What truly dreadful week it has been. What a vindication for those who claim politicians are liars and cheats. I’ve always argued against this lazy generalisation, but some of them have shown that they are this week.

I do not believe that the Chairman of the Conservative Party, Brandon Lewis, broke his pair “by mistake”.

I do not believe that the President of the United States “misspoke” in Helsinki.

I do believe Vote Leave cheated to win the EU Referendum, and so do the Electoral Commission.

On we go to Brexit

There are slight indications of a move against Brexit in the polls but my summary of the events of this week is as follows. When it comes to the crunch, the hard line Brexiteers are calling the shots. It is an extraordinary considering they are a minority in the Conservative Party, a minority in Parliament and a minority in the country.

Peter Bone and his ilk report outrage at the betrayal of the Chequers Agreement. The anger is coming from grassroot members of the Conservative Party living in the suburbs and rural England, whose average age is 65, who yearn after an England of warm beer and cycling to church. They are not representative of the moderate cosmopolitan majority.

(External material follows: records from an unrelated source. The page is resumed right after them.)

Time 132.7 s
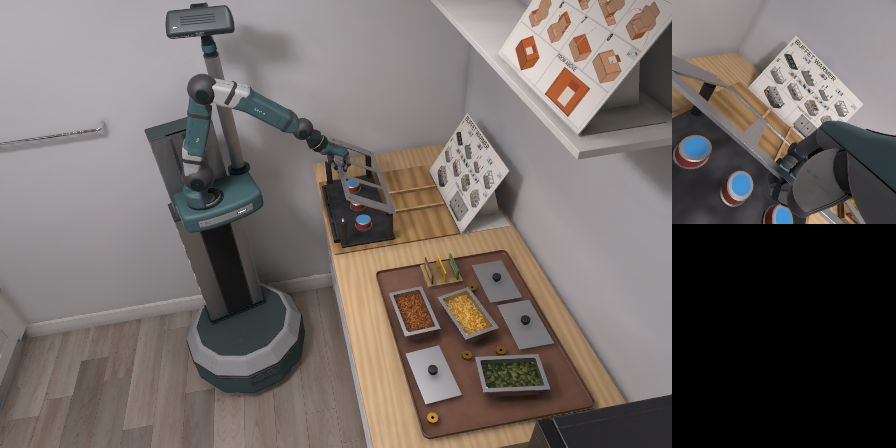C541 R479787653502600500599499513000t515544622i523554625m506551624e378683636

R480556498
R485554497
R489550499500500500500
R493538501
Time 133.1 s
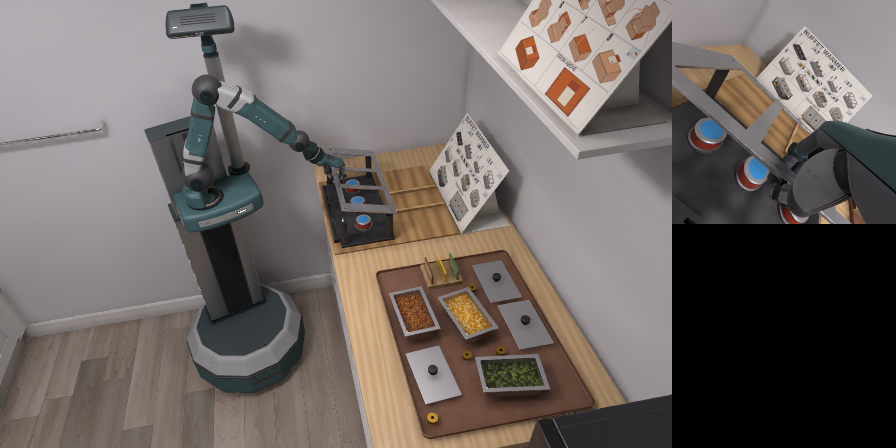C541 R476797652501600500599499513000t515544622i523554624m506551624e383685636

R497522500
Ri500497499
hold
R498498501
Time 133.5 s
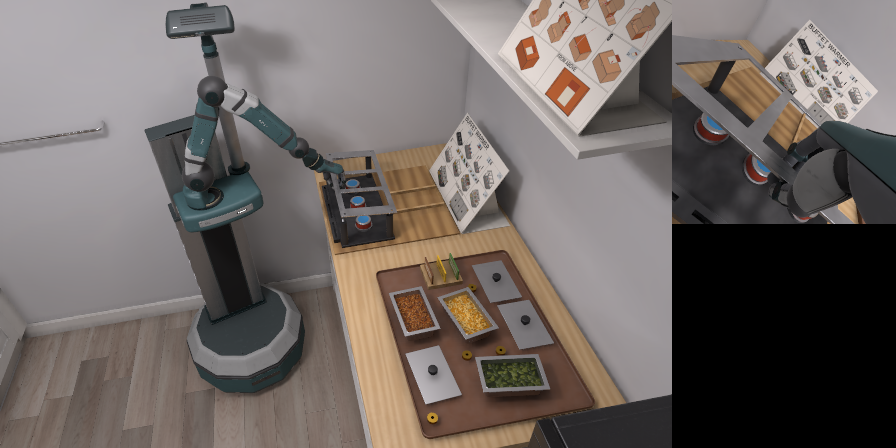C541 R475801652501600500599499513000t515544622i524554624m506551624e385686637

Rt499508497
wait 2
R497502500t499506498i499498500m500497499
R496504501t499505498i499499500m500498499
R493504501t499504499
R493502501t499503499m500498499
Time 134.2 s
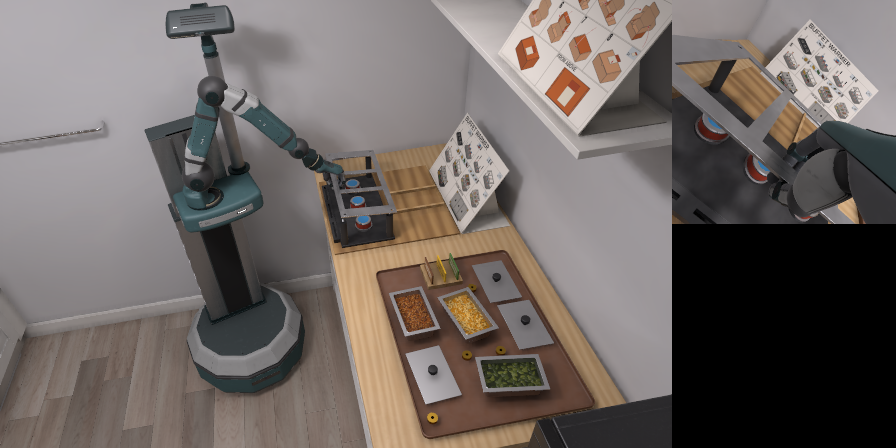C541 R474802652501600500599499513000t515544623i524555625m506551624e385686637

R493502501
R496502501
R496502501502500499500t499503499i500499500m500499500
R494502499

The problem is that the majority can’t get their act together because of several reasons. The Remainers and soft Brexiteers in the Tory Party back down when the crunch comes. Labour Remainers are trapped by the leadership of Jeremy Corbyn and John McDonnell. They are actually Leavers believing in the freedom to subsidise failing industries against the EU’s State Aid rules. The Lib Dems, who should be doing far better in the polls with their Exit from Brexit campaign, are not cutting through. They were not helped by the absence from a crucial EU vote this week of both the current and former leaders.

May carries on

I have always believed in the resilience of Theresa May when most commentators were predicting her demise.

The fact is as we go into the summer recess that she has got through the Commons, the major bills to implement Brexit. There is no sign of the 48 letters requesting a Tory leadership contest, still less evidence that 159 Tory MPs would vote against her in an election she would intend to fight.

The truth has always been that she is best placed to be in charge through this nightmare process and then she will disappear in a welter of criticism from Remainers and Leavers as the country descends into chaos and economic downturn when we are out of the EU.

Poor old business

Meanwhile business lives with the thing it hates most, uncertainty. But we are already paying a heavy price for this madness. Investment decisions being put on hold, talented Europeans leaving our university research teams and pharmaceutical companies spending millions setting up European plants to wastefully duplicate drug testing facilities in anticipation of a hard Brexit.

Here comes Summer

I may have got this wrong, but I have the impression that everyone involved in the negotiations are going on holiday. They all talk about time running out and the crunch coming in October as if August didn’t exist.

Politicians and civil servants need to scrap their holidays and get on with the detailed talks over the most critical issue this country has faced since 1945.